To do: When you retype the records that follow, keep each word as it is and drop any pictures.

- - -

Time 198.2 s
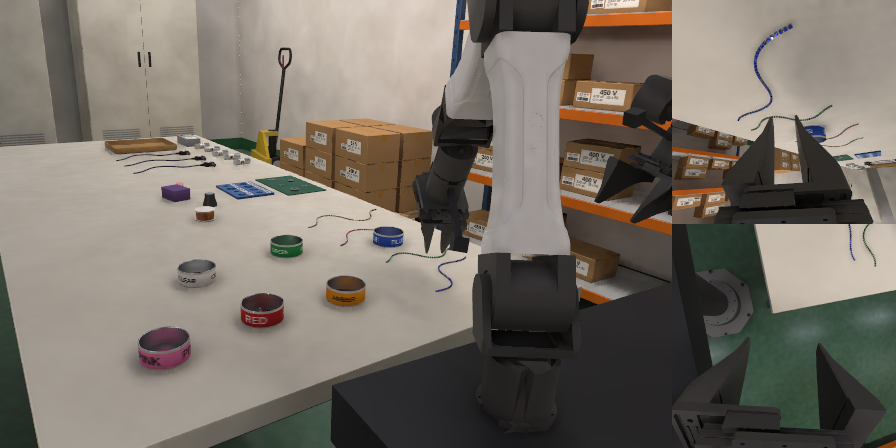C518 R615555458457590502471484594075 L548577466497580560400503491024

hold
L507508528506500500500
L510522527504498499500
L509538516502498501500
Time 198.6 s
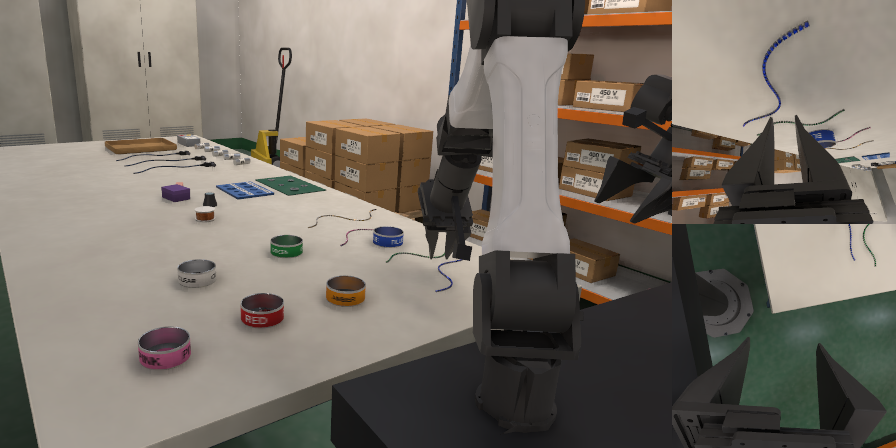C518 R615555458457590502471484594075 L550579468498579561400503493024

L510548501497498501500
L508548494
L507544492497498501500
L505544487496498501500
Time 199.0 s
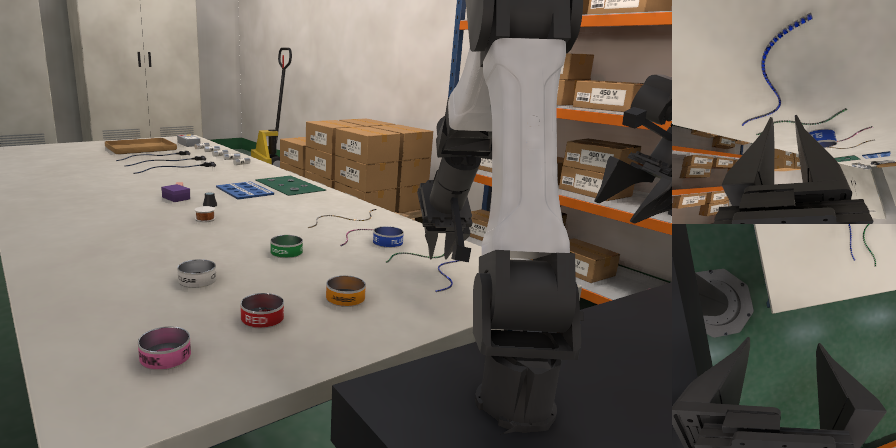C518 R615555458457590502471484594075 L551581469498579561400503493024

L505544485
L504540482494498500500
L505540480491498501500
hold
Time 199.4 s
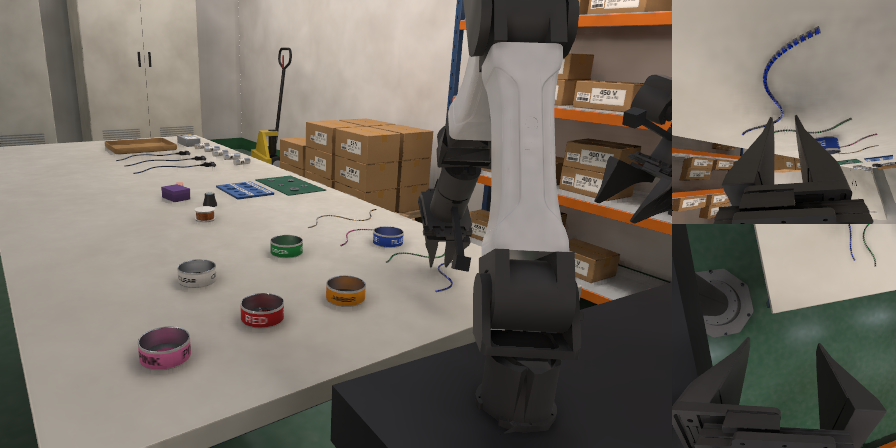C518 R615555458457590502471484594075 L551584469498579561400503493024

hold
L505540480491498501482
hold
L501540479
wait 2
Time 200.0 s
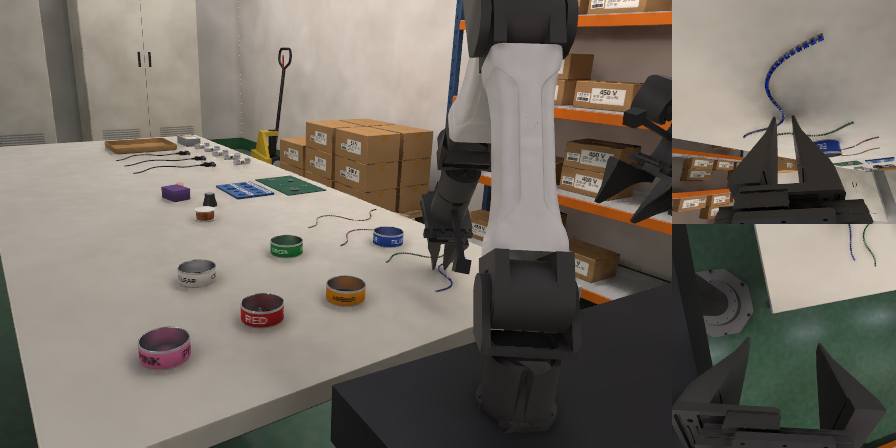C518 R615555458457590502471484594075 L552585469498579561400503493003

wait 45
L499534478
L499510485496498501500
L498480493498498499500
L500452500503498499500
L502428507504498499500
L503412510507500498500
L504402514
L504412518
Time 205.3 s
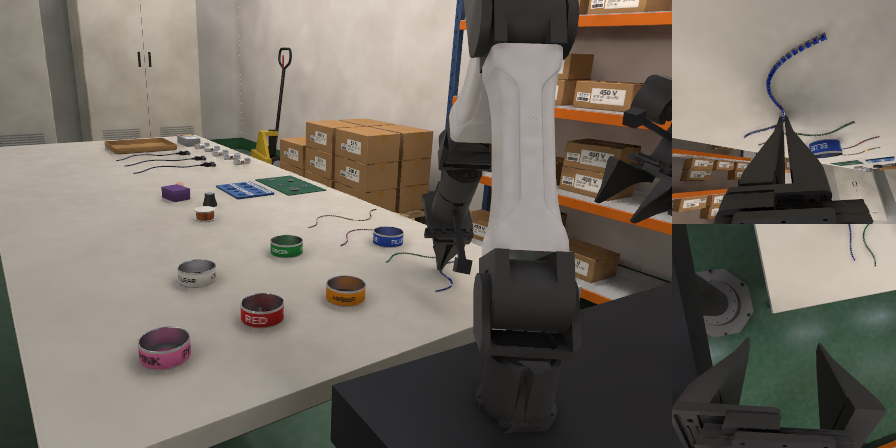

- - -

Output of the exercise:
Time 198.2 s
C518 R615555458457590502471484594075 L548577466497580560400503491024

hold
L507508528506500500500
L510522527504498499500
L509538516502498501500
Time 198.6 s
C518 R615555458457590502471484594075 L550579468498579561400503493024

L510548501497498501500
L508548494
L507544492497498501500
L505544487496498501500
Time 199.0 s
C518 R615555458457590502471484594075 L551581469498579561400503493024

L505544485
L504540482494498500500
L505540480491498501500
hold
Time 199.4 s
C518 R615555458457590502471484594075 L551584469498579561400503493024

hold
L505540480491498501482
hold
L501540479
wait 2
Time 200.0 s
C518 R615555458457590502471484594075 L552585469498579561400503493003

wait 45
L499534478
L499510485496498501500
L498480493498498499500
L500452500503498499500
L502428507504498499500
L503412510507500498500
L504402514
L504412518
Time 205.3 s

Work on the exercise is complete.